Wait time increases on many T-codes at <ap27> at 15:30.

Sriram2009
Active Contributor
0 Kudos

Hi Dennis

Thanks of your info

No of work process can be revet back from 40  to 30 and then check the system with new kernel level for two week time. you may get some of the error messages in OS / SAP level after that you can take the action of work process

Regards

SS

Sriram2009
Active Contributor
0 Kudos

Hi Dennis

1. Have you define the memory / paging parameters as per the SAP Note?

88416 - Zero administration memory management for the ABAP server


2. Could you share the your CI details? and also you can check the CI memory usage?


3. Any new developments? yes could you check the status of New development.

4. You have to check the network connection between CI & Application servers (DI), in one of the screen shot shows that its try to commit but its search the CI database.

5. Time to time you have to upgrade the kernel & DBSL patch, so that you can avoid those error messages.

Regards

Sriram

former_member211576
Contributor
0 Kudos

Hi SS,

  A1: Yes.

  A2: Sorry, I have updated kernel on Sunday and do not backup dev_ms file. Also, this is a cluster system so only enserver.exe and msg_server.exe are running. The memory consumption are very small.

A3: We have about 200 requests per week but it does not seem to be issue caused by  development.

A4: I will check dev_w0 next time but I don't think it is a connection issue, too.

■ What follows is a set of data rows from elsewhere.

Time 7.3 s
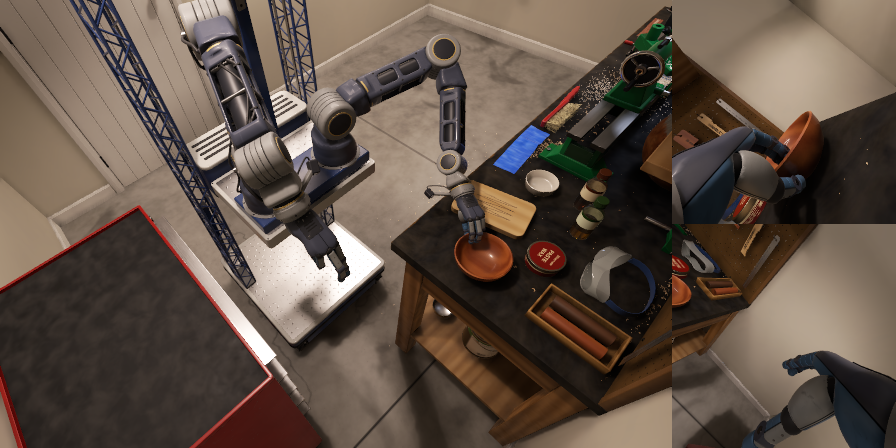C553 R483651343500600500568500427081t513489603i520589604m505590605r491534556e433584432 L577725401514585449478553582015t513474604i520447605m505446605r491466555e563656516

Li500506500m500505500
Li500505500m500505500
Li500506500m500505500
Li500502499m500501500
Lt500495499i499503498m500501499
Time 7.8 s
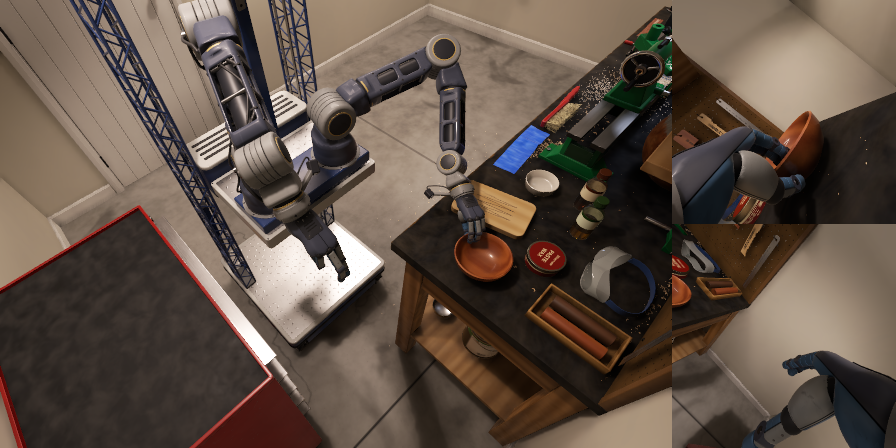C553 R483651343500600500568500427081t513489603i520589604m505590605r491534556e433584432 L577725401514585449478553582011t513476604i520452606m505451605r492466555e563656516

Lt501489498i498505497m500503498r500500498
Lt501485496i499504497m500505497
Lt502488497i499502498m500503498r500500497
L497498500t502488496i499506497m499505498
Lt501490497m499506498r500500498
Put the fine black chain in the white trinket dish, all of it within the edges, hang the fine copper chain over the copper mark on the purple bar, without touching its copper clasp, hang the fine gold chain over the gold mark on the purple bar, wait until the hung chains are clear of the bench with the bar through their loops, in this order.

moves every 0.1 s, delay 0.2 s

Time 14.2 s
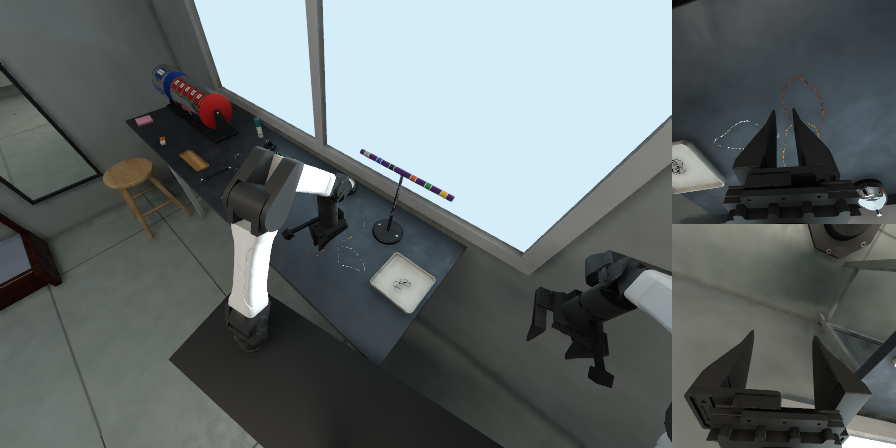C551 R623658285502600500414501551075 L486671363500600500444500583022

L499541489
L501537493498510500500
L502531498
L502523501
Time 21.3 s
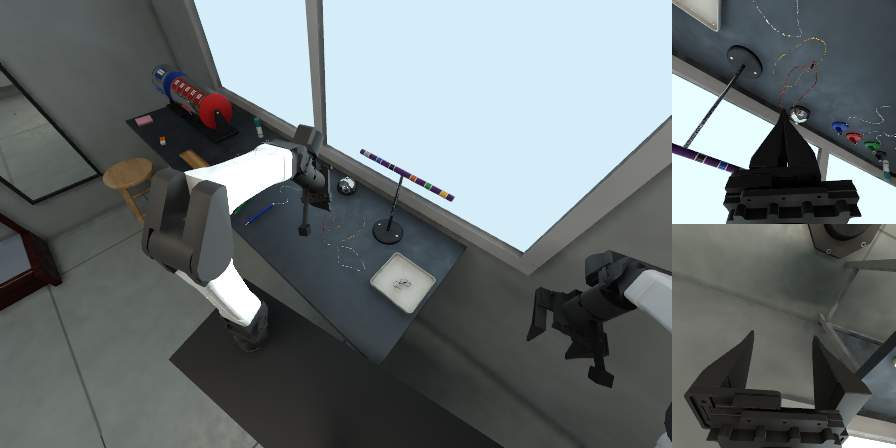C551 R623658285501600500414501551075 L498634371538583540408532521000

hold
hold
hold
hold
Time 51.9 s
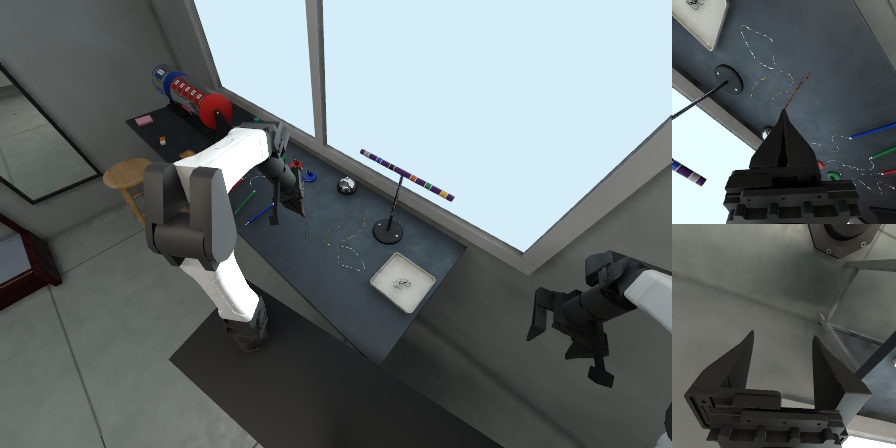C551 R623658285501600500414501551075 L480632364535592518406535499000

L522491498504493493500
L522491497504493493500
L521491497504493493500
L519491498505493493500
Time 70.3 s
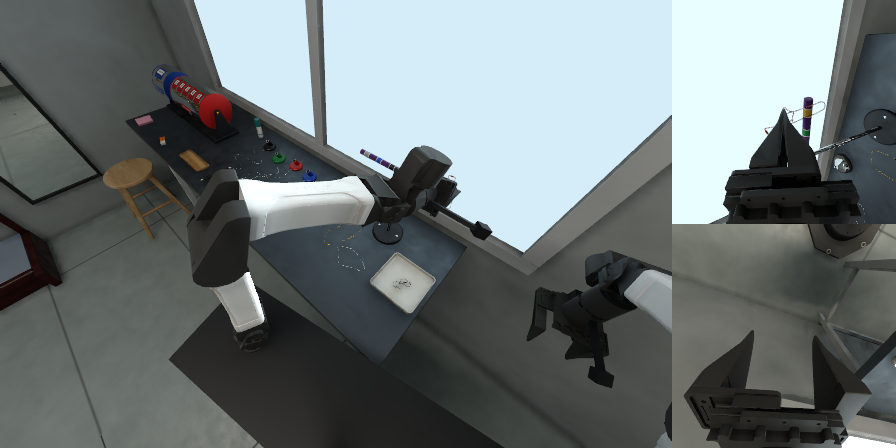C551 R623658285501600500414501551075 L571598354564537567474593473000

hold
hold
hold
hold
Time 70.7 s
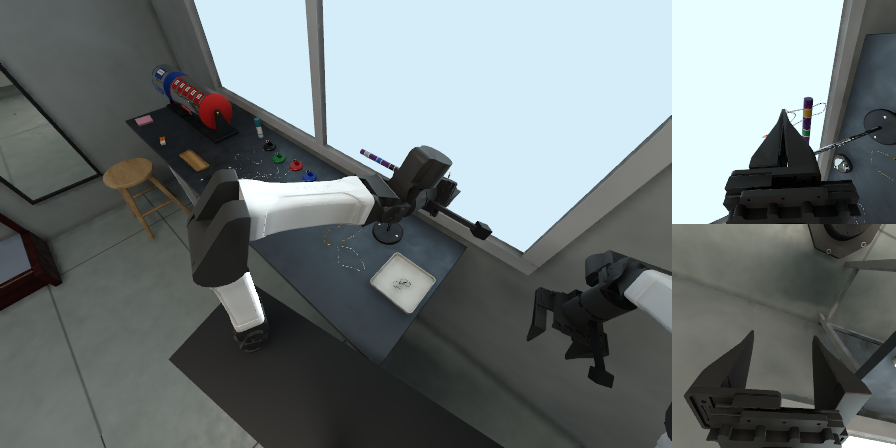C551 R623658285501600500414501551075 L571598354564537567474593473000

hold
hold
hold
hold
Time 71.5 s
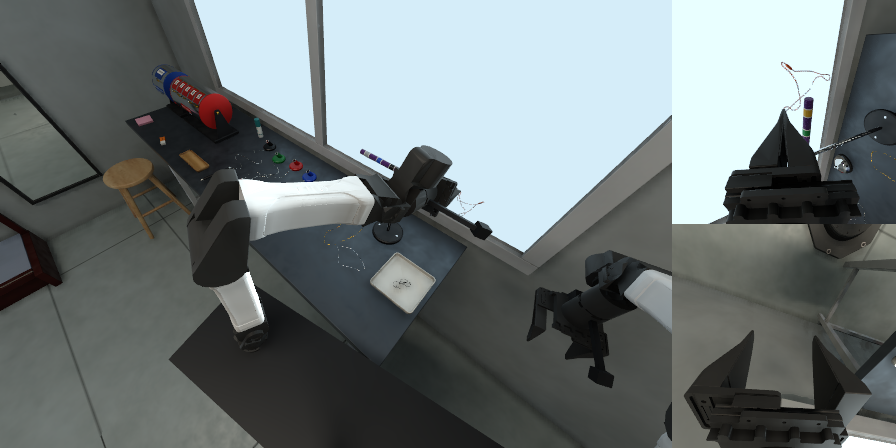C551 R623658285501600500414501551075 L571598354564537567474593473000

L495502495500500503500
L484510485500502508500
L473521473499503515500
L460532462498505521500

A5: I have updated kernel 721_EXT to 324.

# Table Buffer Tuning

rtbb/buffer_length = 200000

rsdb/ntab/irbdsize = 8000

rsdb/ntab/sntabsize = 3000

ztta/roll_first = 1

ztta/roll_area = 3000000

rdisp/PG_MAXFS = 262144

rdisp/PG_SHM = 32768

abap/heap_area_dia = 8000000000

abap/heap_area_nondia = 16000000000

abap/heaplimit = 40000000

#ztta/roll_extension = 4000000000

#ztta/roll_extension_dia = 4000000000

#ztta/roll_extension_nondia = 4000000000

em/address_space_MB = 4096

zcsa/db_max_buftab = 50000

zcsa/presentation_buffer_area = 26001000

zcsa/table_buffer_area = 332800000

Sriram2009
Active Contributor
0 Kudos

Hi

In CI & All DI have you check the memory buffer values? is this any swaps are there? check the transaction code ST02

BR

SS

former_member211576
Contributor
0 Kudos

Hi SS,

  Like I said before, CI(ASCS00) does not have work processes running, except enserver and msg.

As for table buffer in DI, if the system runs for a long time, I can see program and export/import swap because we have so many custom programs. I think it is normal because it increases just a few every day.

PS: if DVEBMGS<no> is what you mean, it has the same configuration as a DI. So please see the screenshot 2.